I am aware of the mathematical differences between ADVI/MCMC, but I am trying to understand the practical implications of using one or the other. I am running a very simple logistic regressione example on data I created in this way:

import pandas as pd
import pymc3 as pm
import matplotlib.pyplot as plt
import numpy as np

def logistic(x, b, noise=None):
    L = x.T.dot(b)
    if noise is not None:
        L = L+noise
    return 1/(1+np.exp(-L))

x1 = np.linspace(-10., 10, 10000)
x2 = np.linspace(0., 20, 10000)
bias = np.ones(len(x1))
X = np.vstack([x1,x2,bias]) # Add intercept
B =  [-10., 2., 1.] # Sigmoid params for X + intercept

# Noisy mean
pnoisy = logistic(X, B, noise=np.random.normal(loc=0., scale=0., size=len(x1)))
# dichotomize pnoisy -- sample 0/1 with probability pnoisy
y = np.random.binomial(1., pnoisy)

And the I run ADVI like this:

with pm.Model() as model: 
    # Define priors
    intercept = pm.Normal('Intercept', 0, sd=10)
    x1_coef = pm.Normal('x1', 0, sd=10)
    x2_coef = pm.Normal('x2', 0, sd=10)

    # Define likelihood
    likelihood = pm.Bernoulli('y',                  
    approx = pm.fit(90000, method='advi')

Unfortunately, no matter how much I increase the sampling, ADVI does not seem to be able to recover the original betas I defined [-10., 2., 1.], while MCMC works fine (as shown below)

enter image description here

Thanks' for the help!

Apr 5 in Machine Learning by Nandini
• 5,480 points

1 answer to this question.

0 votes

This is a good query! Mean field variational inference is PyMC3's default 'advi,' which performs a poor job of capturing correlations. It turns out that the model you created has a unique correlation structure, as evidenced by the following

import arviz as az
az.plot_pair(trace, figsize=(5, 5))

correlated samples
PyMC3 includes a convergence tester; executing optimization for too long or too short can result in amusing results:

from pymc3.variational.callbacks import CheckParametersConvergence

with model:
    fit = pm.fit(100_000, method='advi', callbacks=[CheckParametersConvergence()])

draws = fit.sample(2_000)

For me, this stops after roughly 60,000 iterations.
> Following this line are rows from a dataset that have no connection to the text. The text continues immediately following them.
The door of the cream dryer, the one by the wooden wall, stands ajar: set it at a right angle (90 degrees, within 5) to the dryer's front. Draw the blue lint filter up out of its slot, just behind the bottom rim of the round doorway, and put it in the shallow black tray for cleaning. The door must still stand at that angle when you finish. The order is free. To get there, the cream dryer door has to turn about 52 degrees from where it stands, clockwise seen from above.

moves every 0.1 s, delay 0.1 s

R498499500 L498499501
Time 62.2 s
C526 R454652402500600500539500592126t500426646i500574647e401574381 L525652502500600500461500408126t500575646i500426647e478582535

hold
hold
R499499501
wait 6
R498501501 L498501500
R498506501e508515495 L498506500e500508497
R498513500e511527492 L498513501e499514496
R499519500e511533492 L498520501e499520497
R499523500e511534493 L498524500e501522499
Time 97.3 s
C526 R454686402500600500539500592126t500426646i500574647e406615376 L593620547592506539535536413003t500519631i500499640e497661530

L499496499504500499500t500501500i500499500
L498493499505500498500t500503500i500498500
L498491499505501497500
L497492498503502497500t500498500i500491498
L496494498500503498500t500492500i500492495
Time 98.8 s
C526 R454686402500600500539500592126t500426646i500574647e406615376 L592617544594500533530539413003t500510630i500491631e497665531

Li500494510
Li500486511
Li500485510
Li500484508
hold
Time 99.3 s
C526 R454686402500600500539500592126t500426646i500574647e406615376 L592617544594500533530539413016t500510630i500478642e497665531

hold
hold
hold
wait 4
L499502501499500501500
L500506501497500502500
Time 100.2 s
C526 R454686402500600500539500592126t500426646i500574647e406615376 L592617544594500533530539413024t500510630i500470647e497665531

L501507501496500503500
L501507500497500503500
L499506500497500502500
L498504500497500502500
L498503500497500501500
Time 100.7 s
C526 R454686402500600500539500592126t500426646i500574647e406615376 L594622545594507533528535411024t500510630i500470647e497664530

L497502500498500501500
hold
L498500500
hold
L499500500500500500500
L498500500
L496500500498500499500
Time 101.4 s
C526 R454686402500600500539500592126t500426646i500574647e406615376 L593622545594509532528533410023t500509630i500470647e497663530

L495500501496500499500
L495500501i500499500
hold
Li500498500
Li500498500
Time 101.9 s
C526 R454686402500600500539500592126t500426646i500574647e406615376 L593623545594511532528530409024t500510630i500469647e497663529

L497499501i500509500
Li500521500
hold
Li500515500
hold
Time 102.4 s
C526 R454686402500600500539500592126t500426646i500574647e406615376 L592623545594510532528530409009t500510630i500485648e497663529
Now we can look at the correlations and see that ADVI fits axis-aligned gaussians as expected:

az.plot_pair(draws, figsize=(5, 5))

another correlation image

Finally, the NUTS and (mean field) ADVI fits can be compared:

az.plot_forest([draws, trace])

forest plot
It's worth noting that ADVI underestimates variance, but it's reasonably close for each parameter's mean. You may also use method='fullrank advi' to better capture the relationships you're observing.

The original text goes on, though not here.